Paulina Flores hikâyelerinde, günlük deneyimleri özellikle çocukların ve ergenlerin öznel bir bakış açısıyla anlatıyor. Dili o kadar samimi ki, kitabı bitirdikten sonra da karakterler sizle yaşamayı sürdürüyor
Modern zamanların belki de en önemli sorunlarından biri kayıtsızlık! Ama daha önemlisi bu kayıtsızlığa karşı utanç hissinin oluşmaması. Edebiyat kimi zaman insanlara bu kayıtsızlığı hatırlatırken yeni bir başlangıç yapmaya da davet ediyor. Şilili yazar Paulina Flores de Şili’nin geçmişinden bugüne gelen utançlarını yarattığı karakterlerle bizlere hatırlatmaya çalışıyor.
Yazarın, Roberto Bolaño Öykü Ödülü’ne değer görülen, ‘Ne Rezalet’ kitabı, Zeynep Çelikel çevirisiyle bugünlerde Notos Kitap tarafından yayımlandı. Dokuz hikâyeden oluşan kitap, Pinochet sonrası ‘sol etiketli’ sağcı hükümetlerin on yıllarca süren neoliberal politikalarının sonuçlarını tasvir eden bir arka plan sunmasıyla da dikkat çekiyor. Sosyal krizin ortasındaki çocukları, işsiz kalan babaları, beklentileri ve umutları zayıflamış kadınları bir başka açıdan görünür kılıyor. Geçmişin yarattığı bugünün Şili’si nerdeyse her hikâyede karşımıza çıkıyor: Yoksul mahalleler, yeşilden yoksun bir doğa, zahmetli bir yaşam, sıkışmış kimlikler…
Paulina Flores hikâyelerinde, günlük deneyimleri özellikle çocukların ve ergenlerin öznel bir bakış açısıyla anlatıyor. Dili o kadar samimi ki, kitabı bitirdikten sonra da karakterler sizle yaşamayı sürdürüyor. Her öykü kendi içinde ‘bir teklik’ içerse de kitabın geneli ile bir bütünlük sağlıyor. Yazar anlatmak istediklerini bir öyküye sığdıramamış ve yeni bir öyküde, başka karakter ve olaylarla yeni bir uğraşa giriyor sanki. Ama bu durum öyküleri daha da güçlü kılıyor. Hemen bir sonrakine geçme isteği yaratıyor. Yazarın yani Paulina Flores’in hayatına bakacak olursak: Şili Üniversitesi’nde edebiyat eğitimi gördükten sonra çeşitli işlerde çalışmış. Kütüphaneci, öğretmen, garson gibi birçok farklı meslekleri deneyimlemiş olması insanlara, olaylara dair izlenimlerini çok daha güçlü hale getiriyor belki de…
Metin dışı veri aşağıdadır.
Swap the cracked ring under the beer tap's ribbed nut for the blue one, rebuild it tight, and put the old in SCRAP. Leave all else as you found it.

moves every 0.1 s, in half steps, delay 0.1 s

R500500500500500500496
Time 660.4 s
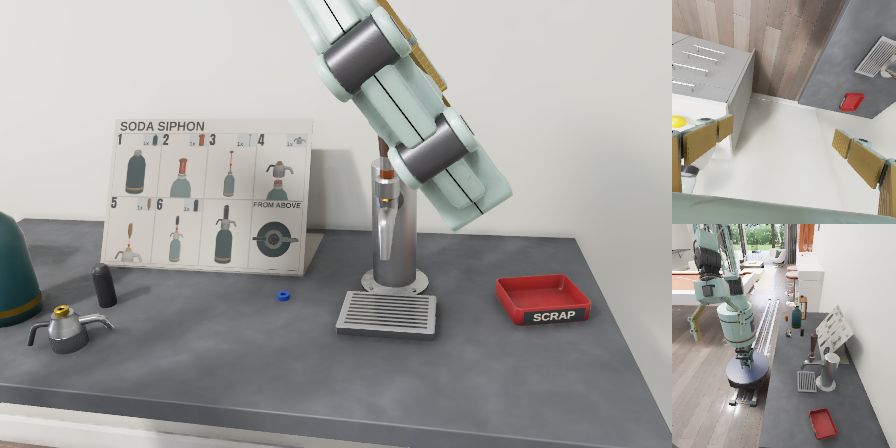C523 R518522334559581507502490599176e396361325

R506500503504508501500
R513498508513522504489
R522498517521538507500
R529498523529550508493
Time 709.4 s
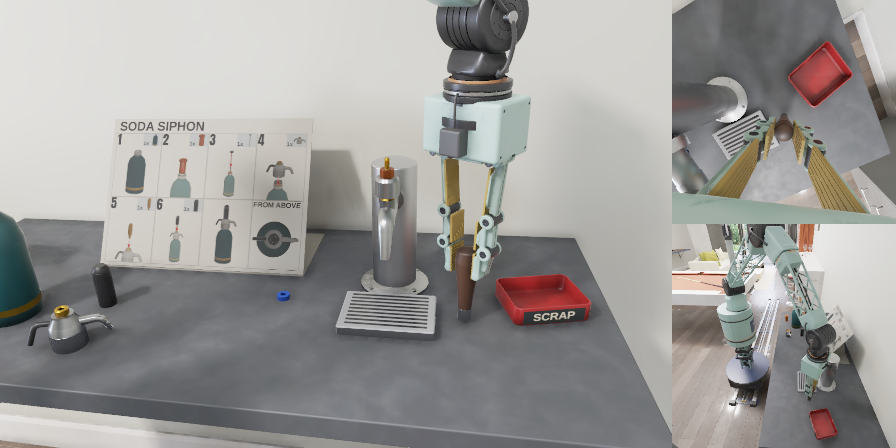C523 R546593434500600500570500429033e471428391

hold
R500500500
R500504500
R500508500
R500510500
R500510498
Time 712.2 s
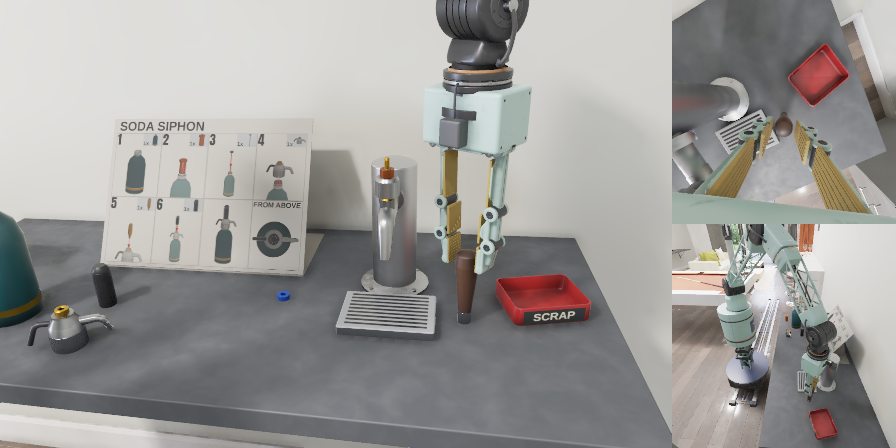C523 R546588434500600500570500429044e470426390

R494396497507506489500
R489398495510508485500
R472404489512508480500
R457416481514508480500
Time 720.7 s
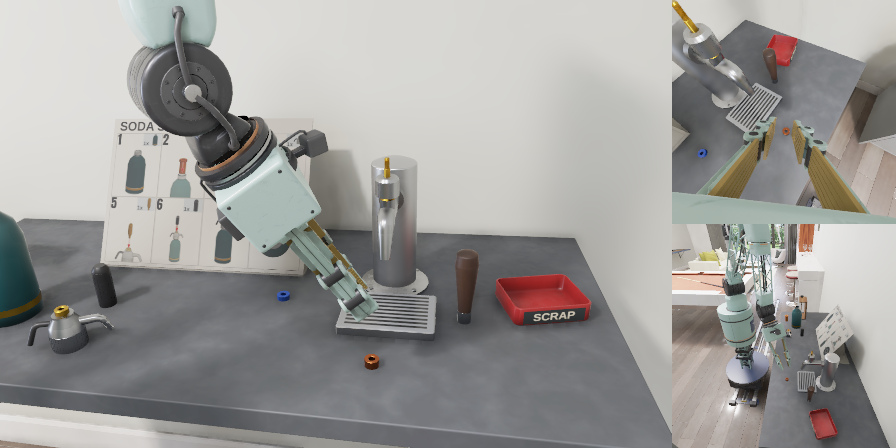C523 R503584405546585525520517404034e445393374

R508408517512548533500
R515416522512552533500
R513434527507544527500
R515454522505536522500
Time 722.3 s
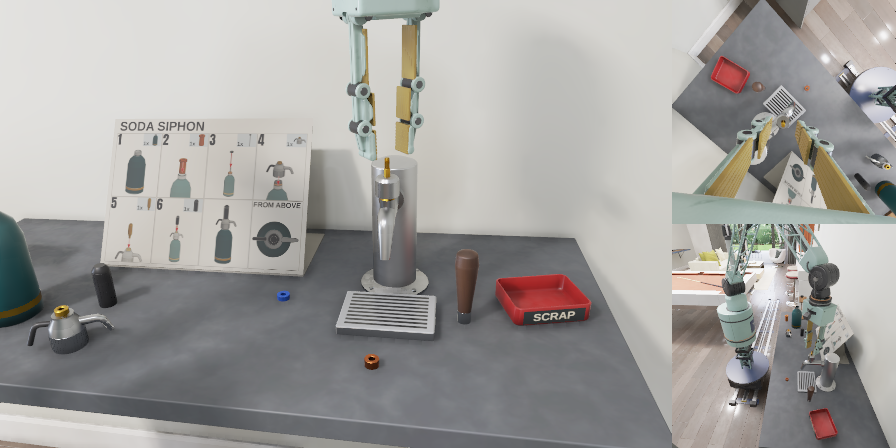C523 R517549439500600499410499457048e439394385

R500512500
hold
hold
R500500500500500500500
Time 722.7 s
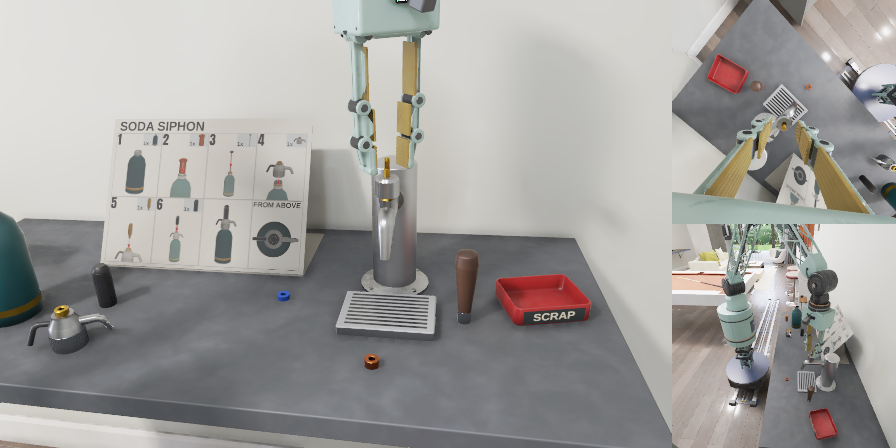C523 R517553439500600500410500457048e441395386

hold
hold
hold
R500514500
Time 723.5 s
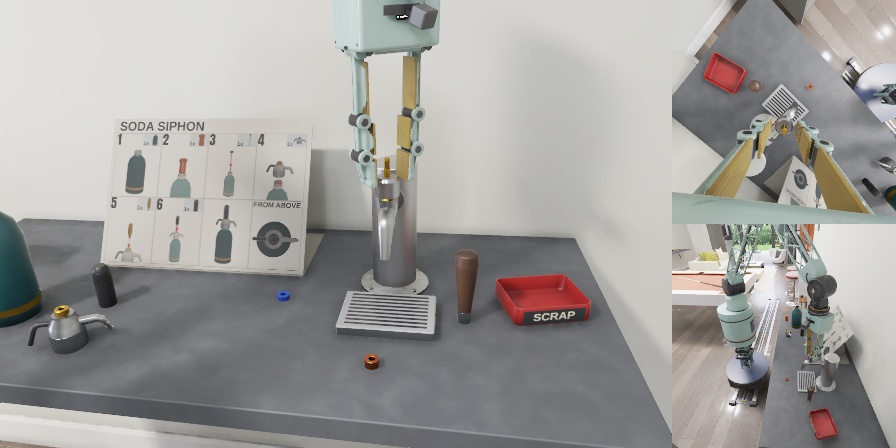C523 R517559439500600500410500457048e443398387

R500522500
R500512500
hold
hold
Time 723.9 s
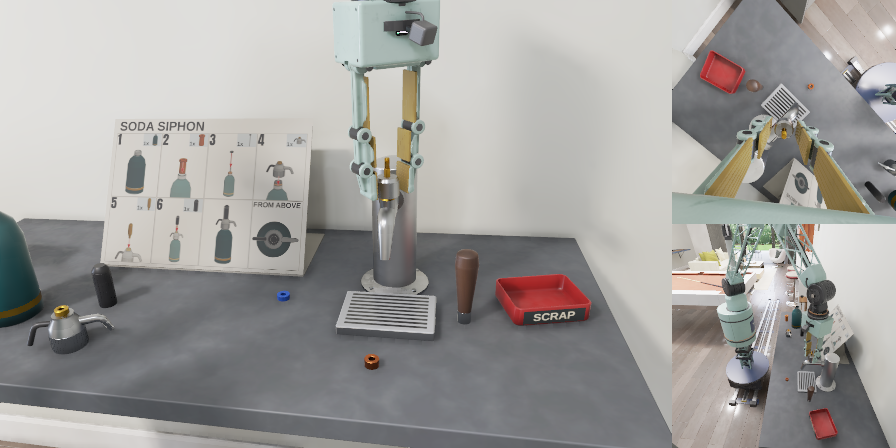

HAYATIN İÇİNDEN GÜÇLÜ KARAKTERLER
Orta sınıf mahallelerine, sokaklarına, liman kentlerine, apartman dairelerine veya bir kütüphanenin girişine tam dokuz öykü sığdırıyor yazar. İş aramak için iki kızıyla yollara düşen bir baba, yaşadığı bir ilişki sonrasında tükenen ve annesiyle birlikte yeniden hayata dönmeye çalışan bir genç kadın, bir restoranda uzun yıllar birlikte çalışan, yıllar sonra bir araya gelen ve geçmişleriyle hesaplaşan iki eski dost, genç bir kütüphanecinin merakının onu sürüklediği his dünyası ve kiliseden enstrümanları çalarak kendi gruplarını kurmaya çalışan çocuklar… Öykülerdeki anlatım, hayatın sıradan, rutin akışını bozmadan başlıyor. Bu yüzden sıra dışı, başlarına çok acayip işler gelen karakterlere hiç rastlamıyoruz. Daha çok insanlık durumunun olası halleri üzerinden kanıksanmış roller, inanışların krize girdiği noktaları bize gösteriyor yazar. Dostluk ve aile kavramını, ilişkiler üzerinden travmatik anıları, utancı, işsizlik ve geçim sıkıntısı bunalımını ve ailedeki uyumsuzlukları konu edinen öykülerde karakterler en çıplak yüzüyle karşımıza çıkıveriyor.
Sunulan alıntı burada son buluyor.